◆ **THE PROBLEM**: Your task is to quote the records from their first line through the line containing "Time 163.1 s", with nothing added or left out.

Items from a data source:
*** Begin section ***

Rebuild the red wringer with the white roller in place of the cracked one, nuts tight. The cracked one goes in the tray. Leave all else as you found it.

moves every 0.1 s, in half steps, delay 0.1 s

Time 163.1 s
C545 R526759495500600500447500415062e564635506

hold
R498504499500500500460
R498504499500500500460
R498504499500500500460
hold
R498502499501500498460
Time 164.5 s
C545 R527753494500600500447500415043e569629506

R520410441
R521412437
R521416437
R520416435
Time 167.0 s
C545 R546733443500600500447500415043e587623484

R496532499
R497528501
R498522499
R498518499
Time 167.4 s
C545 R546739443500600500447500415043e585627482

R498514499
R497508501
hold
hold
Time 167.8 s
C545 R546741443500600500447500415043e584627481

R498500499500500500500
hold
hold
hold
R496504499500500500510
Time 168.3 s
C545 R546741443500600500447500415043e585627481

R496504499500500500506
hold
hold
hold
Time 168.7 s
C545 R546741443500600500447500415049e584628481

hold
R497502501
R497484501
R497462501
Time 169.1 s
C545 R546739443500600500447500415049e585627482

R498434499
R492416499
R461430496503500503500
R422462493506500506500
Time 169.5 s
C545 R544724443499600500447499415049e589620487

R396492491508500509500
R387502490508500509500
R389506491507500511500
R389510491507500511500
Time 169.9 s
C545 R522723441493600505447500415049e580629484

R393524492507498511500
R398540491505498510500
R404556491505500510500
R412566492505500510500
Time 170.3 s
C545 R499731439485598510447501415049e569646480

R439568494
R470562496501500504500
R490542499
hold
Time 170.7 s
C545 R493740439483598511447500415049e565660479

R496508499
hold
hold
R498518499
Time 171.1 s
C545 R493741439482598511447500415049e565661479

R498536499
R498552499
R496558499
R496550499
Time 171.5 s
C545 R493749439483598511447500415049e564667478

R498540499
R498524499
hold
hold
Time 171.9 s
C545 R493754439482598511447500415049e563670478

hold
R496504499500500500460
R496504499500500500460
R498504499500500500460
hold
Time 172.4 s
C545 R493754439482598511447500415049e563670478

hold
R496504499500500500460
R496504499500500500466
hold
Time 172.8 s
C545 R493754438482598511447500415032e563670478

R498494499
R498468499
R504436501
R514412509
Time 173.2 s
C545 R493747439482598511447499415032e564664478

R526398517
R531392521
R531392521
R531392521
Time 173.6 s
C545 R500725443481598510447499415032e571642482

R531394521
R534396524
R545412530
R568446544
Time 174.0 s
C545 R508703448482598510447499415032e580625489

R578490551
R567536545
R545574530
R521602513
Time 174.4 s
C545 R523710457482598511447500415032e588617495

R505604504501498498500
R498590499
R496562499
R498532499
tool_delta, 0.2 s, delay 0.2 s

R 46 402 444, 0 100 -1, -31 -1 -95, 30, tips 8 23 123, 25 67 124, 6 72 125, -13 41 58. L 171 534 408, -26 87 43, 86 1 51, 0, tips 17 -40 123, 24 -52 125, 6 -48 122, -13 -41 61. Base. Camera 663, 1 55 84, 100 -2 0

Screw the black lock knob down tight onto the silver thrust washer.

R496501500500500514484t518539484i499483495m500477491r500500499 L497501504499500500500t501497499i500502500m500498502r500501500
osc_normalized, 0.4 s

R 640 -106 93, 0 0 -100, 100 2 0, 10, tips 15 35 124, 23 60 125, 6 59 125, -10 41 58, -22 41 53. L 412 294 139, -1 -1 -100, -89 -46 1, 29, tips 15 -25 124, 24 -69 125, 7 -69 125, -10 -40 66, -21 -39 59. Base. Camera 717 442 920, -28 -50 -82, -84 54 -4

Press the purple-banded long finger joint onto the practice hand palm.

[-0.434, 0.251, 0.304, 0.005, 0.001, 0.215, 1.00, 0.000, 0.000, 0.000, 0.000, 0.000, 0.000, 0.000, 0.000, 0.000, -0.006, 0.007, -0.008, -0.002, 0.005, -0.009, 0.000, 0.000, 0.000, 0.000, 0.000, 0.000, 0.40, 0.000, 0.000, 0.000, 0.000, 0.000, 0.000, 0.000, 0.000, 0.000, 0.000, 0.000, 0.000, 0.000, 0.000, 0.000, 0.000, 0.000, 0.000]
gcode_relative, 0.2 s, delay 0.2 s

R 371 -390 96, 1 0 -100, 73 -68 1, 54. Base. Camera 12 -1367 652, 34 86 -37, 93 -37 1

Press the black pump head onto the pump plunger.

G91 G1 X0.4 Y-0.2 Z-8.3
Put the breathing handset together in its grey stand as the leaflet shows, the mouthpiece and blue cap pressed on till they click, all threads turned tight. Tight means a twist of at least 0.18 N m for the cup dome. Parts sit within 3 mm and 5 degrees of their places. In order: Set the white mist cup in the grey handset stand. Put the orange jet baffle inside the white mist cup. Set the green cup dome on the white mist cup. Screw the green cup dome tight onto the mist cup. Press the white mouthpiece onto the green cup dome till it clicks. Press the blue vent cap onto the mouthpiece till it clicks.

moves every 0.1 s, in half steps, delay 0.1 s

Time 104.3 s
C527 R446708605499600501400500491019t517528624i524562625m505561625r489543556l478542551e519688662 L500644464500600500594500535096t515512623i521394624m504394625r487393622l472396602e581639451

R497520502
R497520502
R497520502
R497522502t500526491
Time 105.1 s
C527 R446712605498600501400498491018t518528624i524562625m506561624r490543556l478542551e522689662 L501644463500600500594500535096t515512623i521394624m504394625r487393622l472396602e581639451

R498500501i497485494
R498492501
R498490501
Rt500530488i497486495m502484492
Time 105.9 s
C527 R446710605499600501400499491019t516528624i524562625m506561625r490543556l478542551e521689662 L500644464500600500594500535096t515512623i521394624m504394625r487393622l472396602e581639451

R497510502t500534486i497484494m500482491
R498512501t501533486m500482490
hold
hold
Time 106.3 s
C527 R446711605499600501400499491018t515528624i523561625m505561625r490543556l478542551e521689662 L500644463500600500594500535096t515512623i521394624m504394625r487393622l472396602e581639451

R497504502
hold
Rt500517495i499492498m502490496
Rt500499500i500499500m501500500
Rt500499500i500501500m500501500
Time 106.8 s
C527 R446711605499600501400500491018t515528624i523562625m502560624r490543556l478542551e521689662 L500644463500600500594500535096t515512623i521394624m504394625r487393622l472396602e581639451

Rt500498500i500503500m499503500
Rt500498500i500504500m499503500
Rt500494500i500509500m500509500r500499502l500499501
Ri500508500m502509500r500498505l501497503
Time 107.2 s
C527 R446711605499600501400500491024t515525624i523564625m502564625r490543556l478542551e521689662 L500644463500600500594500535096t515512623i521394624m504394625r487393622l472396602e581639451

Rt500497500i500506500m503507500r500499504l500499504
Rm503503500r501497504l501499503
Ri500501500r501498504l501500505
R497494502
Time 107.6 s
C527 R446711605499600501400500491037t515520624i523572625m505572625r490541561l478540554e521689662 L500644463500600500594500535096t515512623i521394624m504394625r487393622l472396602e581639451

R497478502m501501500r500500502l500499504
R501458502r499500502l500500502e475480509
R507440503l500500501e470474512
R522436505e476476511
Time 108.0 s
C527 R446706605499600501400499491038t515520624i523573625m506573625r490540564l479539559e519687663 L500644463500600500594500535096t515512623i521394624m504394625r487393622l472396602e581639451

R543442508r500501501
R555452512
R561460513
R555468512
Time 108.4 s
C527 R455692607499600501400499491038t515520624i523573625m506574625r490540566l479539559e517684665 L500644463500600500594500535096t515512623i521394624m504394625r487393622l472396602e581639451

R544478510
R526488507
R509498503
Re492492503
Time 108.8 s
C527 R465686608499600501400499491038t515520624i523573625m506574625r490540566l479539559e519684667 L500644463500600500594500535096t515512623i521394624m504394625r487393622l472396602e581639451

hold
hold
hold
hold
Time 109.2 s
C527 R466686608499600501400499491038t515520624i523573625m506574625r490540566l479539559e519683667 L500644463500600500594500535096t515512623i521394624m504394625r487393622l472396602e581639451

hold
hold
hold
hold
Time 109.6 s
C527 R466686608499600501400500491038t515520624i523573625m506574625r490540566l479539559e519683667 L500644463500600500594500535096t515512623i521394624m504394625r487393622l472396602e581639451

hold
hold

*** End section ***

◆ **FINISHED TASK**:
Rebuild the red wringer with the white roller in place of the cracked one, nuts tight. The cracked one goes in the tray. Leave all else as you found it.

moves every 0.1 s, in half steps, delay 0.1 s

Time 163.1 s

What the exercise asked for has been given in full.